Figure 1: Target 2020-12-19_00000231 (PDB ID 7K93) is a hetero-2-2mer protein complex of a Dengue virus non-structural protein (NS1) (green) in complex with a mouse neutralizing single chain Fab variable region (orange) (Biering et al. 2021). While templates can be easily identified with HHblits for both entities, there is no overlap between the template lists, meaning the two proteins have never been observed in a homologous complex. Specifically, no homologs of this Dengue virus protein have been observed in complex with an antibody. This therefore constitutes an interesting target for the modeling of heteromeric protein complexes.
Looking at the data we collected in the 52 pre-release weeks of 2020, 3158 interesting protein structures where no closely related homolog could be found with BLAST were released by the PDB. Among those, 1017 were monomers, 1011 homo-oligomeric complexes (which can’t be distinguished from monomers from the sequence-only pre-release data) and 1130 were hetero-oligomers.
In order to retrospecitvely analyse the complexity of the hetero-oligmeric target set, we repeated the template search with HHblits to identify more remotely related homologous complexes. We could identify a homologous hetero-oligomeric complex with HHblits for 565 of these 1130 targets, where all entities of the target could be uniquely mapped to the template, and reciprocally. In 240 hetero-oligomeric complexes, templates for individual entities could be identified with HHblits, but not in the same complex (or the template contained extra entities); and 113 complexes could similarly be identified with BLAST. These 353 “novel complex” targets are of particular interest, as an accurate prediction would have to successfully predict the assembly mode of the complex, and accurately model the (unknown) interfaces, therefore going beyond the classical reach of homology modeling. Finally for the remaining 212 complexes, no template could be identified by HHblits for at least one of the target entities.
HHblits was able to identify homologs in the vast majority (1734) of the 2028 monomeric (1017) or homo-oligomeric (1011) interesting protein structures contained in the CAMEO target set. We note, however, that 43 of the targets could only be mapped to templates in complex with a different partner. The interfaces are likely to differ from the templates, and therefore we consider these targets as interesting modeling targets for CAMEO. Finally HHblits was unable to identify a template for 294 of these targets.
In order to evaluate the predictions, we are using the same scores as for the homo-oligomers: oligo-lDDT, QS-score and TM-score. In addition, other single-chain scores can be generalized to evaluate heteromers in the same fashion as the oligo-lDDT score is a generalization of the lDDT score to oligomers. Finally we are also looking at the applicability of the scores used by the CAPRI community for automated evaluation.

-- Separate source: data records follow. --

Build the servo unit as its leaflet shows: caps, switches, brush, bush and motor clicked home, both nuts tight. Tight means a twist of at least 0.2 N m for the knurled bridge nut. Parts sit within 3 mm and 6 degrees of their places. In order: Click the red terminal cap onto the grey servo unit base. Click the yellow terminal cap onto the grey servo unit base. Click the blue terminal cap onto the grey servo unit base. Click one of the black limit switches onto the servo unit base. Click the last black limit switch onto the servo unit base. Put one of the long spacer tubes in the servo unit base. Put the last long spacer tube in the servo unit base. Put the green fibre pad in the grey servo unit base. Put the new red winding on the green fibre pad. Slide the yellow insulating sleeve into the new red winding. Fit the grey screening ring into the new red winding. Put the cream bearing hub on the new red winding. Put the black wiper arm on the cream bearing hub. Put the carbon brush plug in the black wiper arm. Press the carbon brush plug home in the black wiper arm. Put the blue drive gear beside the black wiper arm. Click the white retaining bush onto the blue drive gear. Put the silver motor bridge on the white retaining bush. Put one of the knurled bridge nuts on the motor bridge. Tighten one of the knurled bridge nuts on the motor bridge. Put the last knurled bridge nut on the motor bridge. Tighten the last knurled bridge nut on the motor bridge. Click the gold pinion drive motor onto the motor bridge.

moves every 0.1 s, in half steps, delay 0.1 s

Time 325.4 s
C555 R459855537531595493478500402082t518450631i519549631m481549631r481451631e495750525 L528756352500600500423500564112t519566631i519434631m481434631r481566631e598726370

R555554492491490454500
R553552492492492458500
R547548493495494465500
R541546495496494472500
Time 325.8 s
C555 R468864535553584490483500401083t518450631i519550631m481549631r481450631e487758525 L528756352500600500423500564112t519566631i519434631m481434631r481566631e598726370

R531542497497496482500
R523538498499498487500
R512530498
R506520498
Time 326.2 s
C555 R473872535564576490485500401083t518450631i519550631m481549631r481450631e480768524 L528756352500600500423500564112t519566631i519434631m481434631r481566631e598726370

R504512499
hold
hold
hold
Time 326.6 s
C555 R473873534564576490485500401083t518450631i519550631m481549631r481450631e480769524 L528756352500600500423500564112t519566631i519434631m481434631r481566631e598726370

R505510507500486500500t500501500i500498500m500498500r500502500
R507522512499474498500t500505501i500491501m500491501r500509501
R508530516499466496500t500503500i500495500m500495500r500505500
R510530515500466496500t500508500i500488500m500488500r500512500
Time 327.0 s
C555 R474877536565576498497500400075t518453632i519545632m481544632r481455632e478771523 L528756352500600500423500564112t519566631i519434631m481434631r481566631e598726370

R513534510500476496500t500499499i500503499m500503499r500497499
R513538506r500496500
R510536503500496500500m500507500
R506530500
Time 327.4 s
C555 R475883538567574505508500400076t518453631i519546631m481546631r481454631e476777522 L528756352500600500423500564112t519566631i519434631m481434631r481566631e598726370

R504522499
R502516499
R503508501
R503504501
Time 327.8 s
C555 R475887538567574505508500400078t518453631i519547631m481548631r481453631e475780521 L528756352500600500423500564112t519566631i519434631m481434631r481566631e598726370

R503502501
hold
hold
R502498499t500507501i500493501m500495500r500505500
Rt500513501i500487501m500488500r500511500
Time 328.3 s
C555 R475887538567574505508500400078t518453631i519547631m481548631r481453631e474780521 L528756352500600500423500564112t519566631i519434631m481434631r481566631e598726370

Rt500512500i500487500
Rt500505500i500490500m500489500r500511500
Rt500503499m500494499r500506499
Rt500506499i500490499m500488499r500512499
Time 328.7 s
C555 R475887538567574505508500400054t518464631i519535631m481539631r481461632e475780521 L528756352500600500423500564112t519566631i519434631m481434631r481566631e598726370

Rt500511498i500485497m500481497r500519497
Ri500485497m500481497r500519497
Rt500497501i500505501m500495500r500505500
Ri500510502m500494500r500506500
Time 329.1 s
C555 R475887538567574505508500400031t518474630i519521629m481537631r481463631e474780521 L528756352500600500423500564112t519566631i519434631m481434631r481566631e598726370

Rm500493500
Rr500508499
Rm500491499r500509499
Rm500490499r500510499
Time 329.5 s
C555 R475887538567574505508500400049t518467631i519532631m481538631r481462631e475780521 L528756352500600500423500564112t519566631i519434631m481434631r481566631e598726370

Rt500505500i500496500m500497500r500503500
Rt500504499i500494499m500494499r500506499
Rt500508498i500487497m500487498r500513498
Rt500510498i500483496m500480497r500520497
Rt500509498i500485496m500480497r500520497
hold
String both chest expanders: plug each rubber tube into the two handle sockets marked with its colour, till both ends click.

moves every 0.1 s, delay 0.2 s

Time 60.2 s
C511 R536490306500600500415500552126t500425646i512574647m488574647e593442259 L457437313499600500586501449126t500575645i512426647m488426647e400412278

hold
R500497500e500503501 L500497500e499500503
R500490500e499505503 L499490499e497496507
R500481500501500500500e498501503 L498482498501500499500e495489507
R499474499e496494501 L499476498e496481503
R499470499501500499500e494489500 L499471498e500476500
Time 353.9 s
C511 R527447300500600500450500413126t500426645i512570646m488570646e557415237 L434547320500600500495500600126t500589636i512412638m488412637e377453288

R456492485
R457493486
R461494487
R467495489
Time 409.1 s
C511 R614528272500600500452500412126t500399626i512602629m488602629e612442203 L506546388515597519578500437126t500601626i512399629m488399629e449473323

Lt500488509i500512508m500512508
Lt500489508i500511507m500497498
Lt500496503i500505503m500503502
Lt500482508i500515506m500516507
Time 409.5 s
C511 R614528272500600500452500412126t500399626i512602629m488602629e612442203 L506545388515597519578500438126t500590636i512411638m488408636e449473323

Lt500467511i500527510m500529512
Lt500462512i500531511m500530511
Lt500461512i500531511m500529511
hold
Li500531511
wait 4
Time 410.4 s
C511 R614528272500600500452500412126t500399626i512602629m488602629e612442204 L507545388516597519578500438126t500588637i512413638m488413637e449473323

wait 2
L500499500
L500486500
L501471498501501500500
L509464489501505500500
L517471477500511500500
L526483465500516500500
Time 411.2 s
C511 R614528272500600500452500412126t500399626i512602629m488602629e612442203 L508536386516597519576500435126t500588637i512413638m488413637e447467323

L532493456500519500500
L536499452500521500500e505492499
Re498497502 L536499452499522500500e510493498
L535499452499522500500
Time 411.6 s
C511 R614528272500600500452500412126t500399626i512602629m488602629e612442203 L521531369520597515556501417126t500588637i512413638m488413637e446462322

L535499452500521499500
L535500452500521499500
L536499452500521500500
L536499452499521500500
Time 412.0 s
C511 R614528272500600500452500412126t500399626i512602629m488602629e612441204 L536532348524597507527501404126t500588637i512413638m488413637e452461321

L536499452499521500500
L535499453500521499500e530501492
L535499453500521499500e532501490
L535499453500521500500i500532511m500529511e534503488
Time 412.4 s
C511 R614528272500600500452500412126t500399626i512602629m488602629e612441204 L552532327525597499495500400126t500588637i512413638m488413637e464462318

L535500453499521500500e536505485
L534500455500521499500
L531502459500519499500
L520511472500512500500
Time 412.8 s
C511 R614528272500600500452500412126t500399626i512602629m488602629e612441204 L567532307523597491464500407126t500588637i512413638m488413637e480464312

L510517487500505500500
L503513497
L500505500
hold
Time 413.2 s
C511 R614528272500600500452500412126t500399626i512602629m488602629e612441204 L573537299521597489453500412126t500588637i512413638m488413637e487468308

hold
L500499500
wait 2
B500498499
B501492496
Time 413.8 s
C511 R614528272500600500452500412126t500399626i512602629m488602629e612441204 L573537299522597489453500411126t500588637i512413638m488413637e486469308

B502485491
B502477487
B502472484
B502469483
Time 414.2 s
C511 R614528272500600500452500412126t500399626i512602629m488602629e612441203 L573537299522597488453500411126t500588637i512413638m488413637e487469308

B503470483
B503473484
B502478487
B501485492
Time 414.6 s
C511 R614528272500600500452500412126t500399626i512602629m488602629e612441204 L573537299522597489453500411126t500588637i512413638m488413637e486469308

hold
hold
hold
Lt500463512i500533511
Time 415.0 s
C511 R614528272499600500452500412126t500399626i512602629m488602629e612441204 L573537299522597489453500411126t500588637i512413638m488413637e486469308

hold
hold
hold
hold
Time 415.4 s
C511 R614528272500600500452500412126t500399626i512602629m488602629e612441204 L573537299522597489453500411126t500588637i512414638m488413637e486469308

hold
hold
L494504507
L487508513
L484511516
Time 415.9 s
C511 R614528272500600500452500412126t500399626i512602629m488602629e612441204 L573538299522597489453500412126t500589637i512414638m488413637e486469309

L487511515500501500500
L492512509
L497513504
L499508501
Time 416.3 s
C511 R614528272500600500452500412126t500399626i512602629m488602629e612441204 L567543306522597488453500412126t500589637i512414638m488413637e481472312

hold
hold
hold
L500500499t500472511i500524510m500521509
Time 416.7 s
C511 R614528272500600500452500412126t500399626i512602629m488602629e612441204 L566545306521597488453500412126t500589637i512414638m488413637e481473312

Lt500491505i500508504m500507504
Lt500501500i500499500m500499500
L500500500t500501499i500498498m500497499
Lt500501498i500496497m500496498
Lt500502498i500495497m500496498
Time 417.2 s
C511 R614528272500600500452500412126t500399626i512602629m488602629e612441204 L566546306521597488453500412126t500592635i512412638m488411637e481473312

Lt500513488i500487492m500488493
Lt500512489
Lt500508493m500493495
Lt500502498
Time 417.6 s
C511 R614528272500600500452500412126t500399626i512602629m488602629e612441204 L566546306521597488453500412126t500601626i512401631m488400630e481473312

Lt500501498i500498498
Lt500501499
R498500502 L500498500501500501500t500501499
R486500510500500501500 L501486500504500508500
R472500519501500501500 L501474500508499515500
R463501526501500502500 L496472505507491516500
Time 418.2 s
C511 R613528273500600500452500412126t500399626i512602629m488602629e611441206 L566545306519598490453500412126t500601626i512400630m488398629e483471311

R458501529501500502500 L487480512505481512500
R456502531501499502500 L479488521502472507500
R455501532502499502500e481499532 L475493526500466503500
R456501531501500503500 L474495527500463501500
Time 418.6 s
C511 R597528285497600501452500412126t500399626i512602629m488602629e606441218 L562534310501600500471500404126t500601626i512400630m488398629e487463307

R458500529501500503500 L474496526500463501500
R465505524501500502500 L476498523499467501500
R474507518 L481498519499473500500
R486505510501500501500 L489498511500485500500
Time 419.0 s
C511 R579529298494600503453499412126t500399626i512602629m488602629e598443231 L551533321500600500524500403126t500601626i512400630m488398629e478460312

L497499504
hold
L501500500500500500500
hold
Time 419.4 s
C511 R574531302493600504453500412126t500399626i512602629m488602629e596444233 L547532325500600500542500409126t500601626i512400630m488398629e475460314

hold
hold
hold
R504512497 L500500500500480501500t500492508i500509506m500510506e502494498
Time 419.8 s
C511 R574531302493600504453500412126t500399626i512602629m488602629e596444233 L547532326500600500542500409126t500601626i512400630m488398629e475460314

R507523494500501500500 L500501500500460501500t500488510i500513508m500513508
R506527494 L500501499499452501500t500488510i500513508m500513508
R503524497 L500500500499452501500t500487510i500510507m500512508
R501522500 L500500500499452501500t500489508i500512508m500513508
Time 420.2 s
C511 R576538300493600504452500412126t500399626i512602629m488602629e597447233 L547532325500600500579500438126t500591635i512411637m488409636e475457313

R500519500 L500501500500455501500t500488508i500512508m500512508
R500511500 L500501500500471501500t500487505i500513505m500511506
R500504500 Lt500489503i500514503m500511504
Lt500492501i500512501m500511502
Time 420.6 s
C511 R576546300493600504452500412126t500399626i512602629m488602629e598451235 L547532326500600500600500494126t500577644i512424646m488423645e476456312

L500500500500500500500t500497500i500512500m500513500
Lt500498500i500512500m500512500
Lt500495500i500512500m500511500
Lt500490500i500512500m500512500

It should be noted that the selection of interesting protein target structures is performed regardless of ligand contents, but non-polymer ligands are submitted nonetheless to participating servers that support it. 76% of the structures released by the PDB in 2020, and 65% of the interesting protein structures selected in this category, contain at least one ligand. In addition, we are considering specifically selecting interesting ligand modeling targets, which we describe in the following section.

Non-polymer Ligands

Small chemical compounds which are not part of a polymer chain are provided as InChI codes and PDB chemical components in the pre-release of the PDB. They are included in the target definition together with the polymer entities for participating servers that support predicting small chemical compounds in complex with proteins. Consequently, in addition to predicting the correct protein structure, predictors are challenged to include the ligands in their models at the correct binding site in an accurate conformation.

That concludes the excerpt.